Downtown Development Gets Boost


Watkins, Ludlum, Winter & Stennis are moving their offices from State Street to a planned building at Jackson Place, effectively replacing the firm originally slated to serve as anchor to the development. The move puts the development tentatively known as "2 Jackson Place" back in production and sets the ribbon-cutting for 2009.

The project had been moving along until two months ago, when its anticipated anchor business, the law firm Butler, Snow, O'Mara, Stevens & Cannada, got seduced to the distant hills of Ridgeland. That firm now plans to relocate to Colony Park in 2009, much to the outrage of City Council members, who then cancelled the firm's contract with the city.

Certified public accounting firm Horne CPA is also moving to the same mixed-use development as Butler, Snow & O'Mara, costing the city a combined 300 jobs. Both are abandoning offices at the AmSouth Building, a central spot for downtown business, after caving to bargains from Barksdale Management Corp. and H.C. Bailey Cos., which co-owns Renaissance at Colony Park.

Preceding that departure, however, are Cellular South and Merrill Lynch, who will also be joining the latter two at the same development.

Andrew Mattiace, of The Mattiace Company, which is handling real estate for the project, would not comment on whether Renaissance was bringing in new business to the metro area or merely parasitizing pre-existing firms, but Downtown Jackson Partners President John Lawrence said the departure of the two firms will leave a vacancy in the AmSouth Building in 2009.

"We'll have a lot of work to do to fill up Amsouth Plaza and the Landmark Center, and in the Trustmark Building, where (law firm) Brunini (Granthum, Grower & Hewes) will be moving out of, so for the next five years we're really got to work hard to fill some of this existing space," Lawrence said.

Still, the city is off to a fine recovery with Watkins, Ludlum, Winter & Stennis moving their staff of 70 attorneys to a building slated to occupy the empty space beside One Jackson Place in 2009. The new building, developed by Parkway Properties Inc., will sit in an area normally occupied by thousands of partygoers during the annual Jubilee Jam.

Parkway properties CEO Steve Rogers offered no indication of the Watkins, Ludlum decision days ahead of the official announcement on Oct. 16, even to assuage growing concerns surrounding the Butler, Snow derailment.

"We're a very careful company, and I don't feel like we should announce things that aren't thoroughly done, put to bed, thought out and financed. We'll make this a reality now, though. We're going to absolutely make it happen," he said, adding that Trustmark National Bank is also planning to take up some space on the ground floor of the new building.

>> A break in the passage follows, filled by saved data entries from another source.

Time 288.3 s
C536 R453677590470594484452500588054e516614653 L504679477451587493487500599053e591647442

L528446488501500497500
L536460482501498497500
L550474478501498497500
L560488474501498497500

Brunini, Grantham, Grower & Hughes is also slated to occupy office space in the new building—vacating offices in the Trustmark Building. Rogers said that other firms are kicking around the idea of packing up and moving to the new spot, though he remains cautious about naming names.

"There are some professional firms that are getting some internal approvals that'll be forthcoming (sometime soon), so I can't pre-announce those for them," Rogers said.

The Jackson Redevelopment Authority cobbled together the territory currently occupied by green space and One Jackson Place, coordinating the acquisition and demolition of smaller buildings in expectation of the development of picturesque high-rises. The only development that found traction was One Jackson Place, however.

Lawrence says that the JRA has gotten "much more aggressive" in pursuing development on that property, however, and with the help of ubiquitous GO Zone tax credits making investment easier to afford, the blocks finally seem to be coming together. GO Zone legislation, devised in Washington to spur investment in Hurricane Katrina-damaged areas, is also playing a role in kicking off development of the nearby King Edward Hotel and the Old Capitol Green Project, further east, on Jefferson Street.

Lawrence said he expects the area to be just another part of the downtown renaissance coming in Jackson.

"A marketing firm is already coming up with a name for the building," he said. "I don't think the office building will actually be called Two Jackson Place, but everything on that block will be known as Jackson Place. You'll have One Jackson Place, you'll have this new building at Jackson Place, the shops at Jackson Place—yes, there'll be retail—and a significant portion of the property will be dedicated as gardens. You'll have the plaza. But what we're most excited about are the residences at Jackson Place."

Developers expect Jackson Place to be another residential option for downtown, joining other mixed-use properties such as the King Edward and Old Capitol Green. Developers say they expect Parkway Properties to handle parking for the area, with the opposite side of the garage featuring restaurants and retail that will merge with the incoming entertainment delights of Farish Street.